The distribution-based method we describe uses the data in real time to update the distribution being estimated. This concept is Bayesian and implies active, real-time adaptation of the updating rules. A conceptual review of the Bayesian updating method is given in Ref. 18. In this paper we extend the method and test it against simulated data, comparing its performance to a simple maximum likelihood method, the running average. We also apply the method for the first time to the experimental FRET data on calmodulin, an important calcium-signaling protein.¹⁹

Our method converts running data of photon numbers n_a(t), n_b(t) into a time-dependent joint distribution P(μ_a, μ_b; t). Starting from an assumed “prior” distribution (comprising what we already know about the distribution before data collection), the distribution is updated at each point based on the data. It is important that the output is a probability distribution rather than merely a parameter. Integration over the joint means distribution produces a running efficiency distribution P(E, t). As previously emphasized, no particular FRET efficiency can possibly be observable, whereas the efficiency distribution is well defined from the data. Just as a wave function in quantum mechanics contains much more information than an expected value, the distribution P(E, t) contains more information than any single efficiency parameter. The distribution can respond quickly to short term changes. It also provides useful global information about dynamical states of the system.

In this paper we show that the method enhances the timing resolution of the data, because much more information from the data is used from every run. For example, a 1000 point run treated by the time binning method might be reduced to 10 numbers, each representing an independent average over 100 photons. In our method a distribution having 20 μ-bins (say) is produced at each time step. The 1000 points of the data are transformed into 20 000 pieces of information. There is no paradox in generating this much information.

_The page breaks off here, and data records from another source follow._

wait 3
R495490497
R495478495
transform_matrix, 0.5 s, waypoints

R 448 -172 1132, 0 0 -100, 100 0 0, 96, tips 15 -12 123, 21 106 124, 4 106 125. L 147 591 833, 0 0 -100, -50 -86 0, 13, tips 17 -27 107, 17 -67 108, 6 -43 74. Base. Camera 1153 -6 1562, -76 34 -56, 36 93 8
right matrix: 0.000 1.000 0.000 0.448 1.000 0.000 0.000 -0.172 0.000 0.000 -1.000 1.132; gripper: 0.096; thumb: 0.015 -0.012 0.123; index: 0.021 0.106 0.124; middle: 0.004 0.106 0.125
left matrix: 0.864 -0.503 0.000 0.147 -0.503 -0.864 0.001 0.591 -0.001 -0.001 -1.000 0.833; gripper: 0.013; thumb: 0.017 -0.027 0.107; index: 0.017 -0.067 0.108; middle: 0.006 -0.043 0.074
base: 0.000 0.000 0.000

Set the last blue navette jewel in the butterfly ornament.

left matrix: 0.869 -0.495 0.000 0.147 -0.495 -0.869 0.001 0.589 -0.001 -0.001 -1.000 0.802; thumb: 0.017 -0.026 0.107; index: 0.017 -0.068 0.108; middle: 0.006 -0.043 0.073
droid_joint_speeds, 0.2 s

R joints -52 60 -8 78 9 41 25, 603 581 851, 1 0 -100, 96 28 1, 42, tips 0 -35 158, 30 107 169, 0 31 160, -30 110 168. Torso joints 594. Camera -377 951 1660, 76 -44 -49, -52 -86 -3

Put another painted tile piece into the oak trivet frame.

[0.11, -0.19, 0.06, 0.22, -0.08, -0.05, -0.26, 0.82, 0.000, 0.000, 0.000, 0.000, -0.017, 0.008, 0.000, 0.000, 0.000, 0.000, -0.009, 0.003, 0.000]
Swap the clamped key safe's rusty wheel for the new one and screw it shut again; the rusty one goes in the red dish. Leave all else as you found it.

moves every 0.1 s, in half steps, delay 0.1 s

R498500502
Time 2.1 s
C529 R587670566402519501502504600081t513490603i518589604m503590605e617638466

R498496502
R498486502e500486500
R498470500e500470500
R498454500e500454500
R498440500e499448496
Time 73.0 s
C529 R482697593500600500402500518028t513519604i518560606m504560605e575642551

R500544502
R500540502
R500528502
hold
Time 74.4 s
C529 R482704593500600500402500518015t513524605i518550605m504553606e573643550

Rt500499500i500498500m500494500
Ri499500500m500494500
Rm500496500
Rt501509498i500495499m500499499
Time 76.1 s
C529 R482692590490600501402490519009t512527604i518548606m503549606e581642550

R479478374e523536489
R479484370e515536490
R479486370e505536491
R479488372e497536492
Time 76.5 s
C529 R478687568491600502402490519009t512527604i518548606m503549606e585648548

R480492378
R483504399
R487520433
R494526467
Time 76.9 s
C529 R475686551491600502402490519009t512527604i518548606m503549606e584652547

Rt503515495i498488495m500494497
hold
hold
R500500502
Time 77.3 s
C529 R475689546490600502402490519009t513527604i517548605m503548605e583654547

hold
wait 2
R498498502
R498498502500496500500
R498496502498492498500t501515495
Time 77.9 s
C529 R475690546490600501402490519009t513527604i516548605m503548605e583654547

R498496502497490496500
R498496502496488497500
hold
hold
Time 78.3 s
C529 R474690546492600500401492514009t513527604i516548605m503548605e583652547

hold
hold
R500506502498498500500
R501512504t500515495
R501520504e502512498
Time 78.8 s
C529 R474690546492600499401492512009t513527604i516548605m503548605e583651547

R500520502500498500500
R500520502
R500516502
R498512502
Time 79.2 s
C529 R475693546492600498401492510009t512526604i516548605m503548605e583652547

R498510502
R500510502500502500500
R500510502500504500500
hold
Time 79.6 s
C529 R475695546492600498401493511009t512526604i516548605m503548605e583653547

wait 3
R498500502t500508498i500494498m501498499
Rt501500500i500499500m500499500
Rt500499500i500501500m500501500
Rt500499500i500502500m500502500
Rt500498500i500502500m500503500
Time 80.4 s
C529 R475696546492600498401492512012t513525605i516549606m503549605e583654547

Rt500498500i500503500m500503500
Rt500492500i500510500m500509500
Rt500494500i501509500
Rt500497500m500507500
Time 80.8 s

Suppose each time step is represented as (red, green) in the set (0, 0), (1, 0), or (0, 1). There are three possible values and 3¹⁰⁰⁰ = 1.43 × 10⁴⁷⁷ different patterns in 1000 points. Using all possible information about the actual state of the molecule, photon by photon can produce better short-term predictions. The task of converting the information received into a running distribution turns out to be straightforward and statistically robust and is described in Sec. 2.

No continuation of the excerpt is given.